Конечно, я мог бы приказать, чтобы сюда принесли снег и лед, как сделал в свое время профессор Кант для сохранения трупа адвоката Тифферха с намерением предоставить его в распоряжение доктора Вигилантиуса. Но степень распада этого трупа была слишком велика, и никакие усилия по его сохранению уже не имели смысла.

— Прежде чем вы отправитесь к врачу, — обратился я к Штадтсхену, — вы можете оказать услугу не столько мне, сколько самому себе.

— Сударь?

— Вам ведь известно, что вы нарушили приказ, Штадтсхен?

Он затаил дыхание, ожидая продолжения.

— Я должен упомянуть о вашем самовольном решении перенести останки в докладе его величеству, — произнес я, внимательно наблюдая за его реакцией. — Но я могу еще изменить свое намерение.

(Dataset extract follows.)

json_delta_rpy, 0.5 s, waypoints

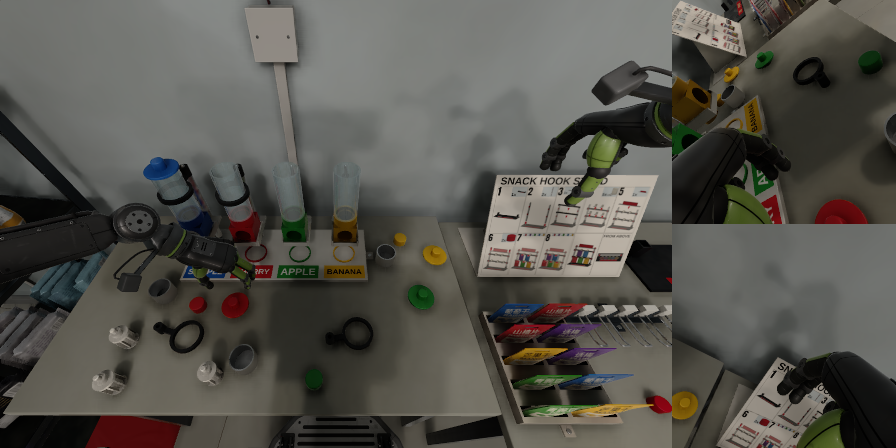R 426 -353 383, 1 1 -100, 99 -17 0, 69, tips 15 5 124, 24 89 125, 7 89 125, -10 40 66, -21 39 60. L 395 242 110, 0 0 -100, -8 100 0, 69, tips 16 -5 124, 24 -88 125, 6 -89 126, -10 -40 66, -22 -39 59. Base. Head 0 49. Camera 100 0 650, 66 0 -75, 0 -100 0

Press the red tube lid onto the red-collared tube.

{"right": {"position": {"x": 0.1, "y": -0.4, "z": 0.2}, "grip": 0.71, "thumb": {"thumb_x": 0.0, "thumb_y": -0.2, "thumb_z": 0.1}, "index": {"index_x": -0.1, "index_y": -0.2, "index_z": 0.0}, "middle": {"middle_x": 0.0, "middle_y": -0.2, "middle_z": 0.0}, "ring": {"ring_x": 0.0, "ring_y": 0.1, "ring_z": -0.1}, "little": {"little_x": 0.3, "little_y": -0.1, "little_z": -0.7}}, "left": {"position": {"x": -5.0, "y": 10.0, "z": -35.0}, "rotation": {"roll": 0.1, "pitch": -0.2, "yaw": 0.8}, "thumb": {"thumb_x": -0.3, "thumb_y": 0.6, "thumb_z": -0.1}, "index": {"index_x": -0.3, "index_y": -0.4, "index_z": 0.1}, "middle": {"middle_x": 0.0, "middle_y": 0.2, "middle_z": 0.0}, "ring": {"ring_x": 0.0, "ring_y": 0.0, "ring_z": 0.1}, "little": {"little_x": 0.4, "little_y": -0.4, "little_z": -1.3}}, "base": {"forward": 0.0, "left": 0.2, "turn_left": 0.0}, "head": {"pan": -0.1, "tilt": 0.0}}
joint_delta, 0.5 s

Как можно скорее отыщите фрау Лямпе и приведите ее сюда. Женщина живет в пригороде — Белефесте. Она приходила ко мне сегодня утром с заявлением об исчезновении мужа. Сомневаюсь, что она сможет сообщить нам что-то определенное, однако наш долг требует предоставить ей такую возможность, прежде чем останки будут преданы земле. Сделайте все, что от вас зависит…

«Сделайте все, что от вас зависит, чтобы она узнала его».

Вот что я хотел сказать, но, конечно, не сказал.

— Можете на меня положиться, — ответил Штадтсхен, с угодливой улыбкой отдавая честь.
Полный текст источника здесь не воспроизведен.